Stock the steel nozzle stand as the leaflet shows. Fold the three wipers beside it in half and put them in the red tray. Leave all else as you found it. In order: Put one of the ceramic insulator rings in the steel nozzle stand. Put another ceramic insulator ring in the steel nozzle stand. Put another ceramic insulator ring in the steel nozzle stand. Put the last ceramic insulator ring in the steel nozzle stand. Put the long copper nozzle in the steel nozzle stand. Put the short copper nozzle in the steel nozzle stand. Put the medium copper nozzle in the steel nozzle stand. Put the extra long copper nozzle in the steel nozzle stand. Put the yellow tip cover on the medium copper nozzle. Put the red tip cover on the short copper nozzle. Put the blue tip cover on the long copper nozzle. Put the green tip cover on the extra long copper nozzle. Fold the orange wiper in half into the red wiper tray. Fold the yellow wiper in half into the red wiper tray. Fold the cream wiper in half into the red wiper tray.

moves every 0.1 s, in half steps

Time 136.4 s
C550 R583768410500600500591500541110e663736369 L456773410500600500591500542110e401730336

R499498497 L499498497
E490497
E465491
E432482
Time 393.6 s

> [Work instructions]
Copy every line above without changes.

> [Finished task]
Stock the steel nozzle stand as the leaflet shows. Fold the three wipers beside it in half and put them in the red tray. Leave all else as you found it. In order: Put one of the ceramic insulator rings in the steel nozzle stand. Put another ceramic insulator ring in the steel nozzle stand. Put another ceramic insulator ring in the steel nozzle stand. Put the last ceramic insulator ring in the steel nozzle stand. Put the long copper nozzle in the steel nozzle stand. Put the short copper nozzle in the steel nozzle stand. Put the medium copper nozzle in the steel nozzle stand. Put the extra long copper nozzle in the steel nozzle stand. Put the yellow tip cover on the medium copper nozzle. Put the red tip cover on the short copper nozzle. Put the blue tip cover on the long copper nozzle. Put the green tip cover on the extra long copper nozzle. Fold the orange wiper in half into the red wiper tray. Fold the yellow wiper in half into the red wiper tray. Fold the cream wiper in half into the red wiper tray.

moves every 0.1 s, in half steps

Time 136.4 s
C550 R583768410500600500591500541110e663736369 L456773410500600500591500542110e401730336

R499498497 L499498497
E490497
E465491
E432482
Time 393.6 s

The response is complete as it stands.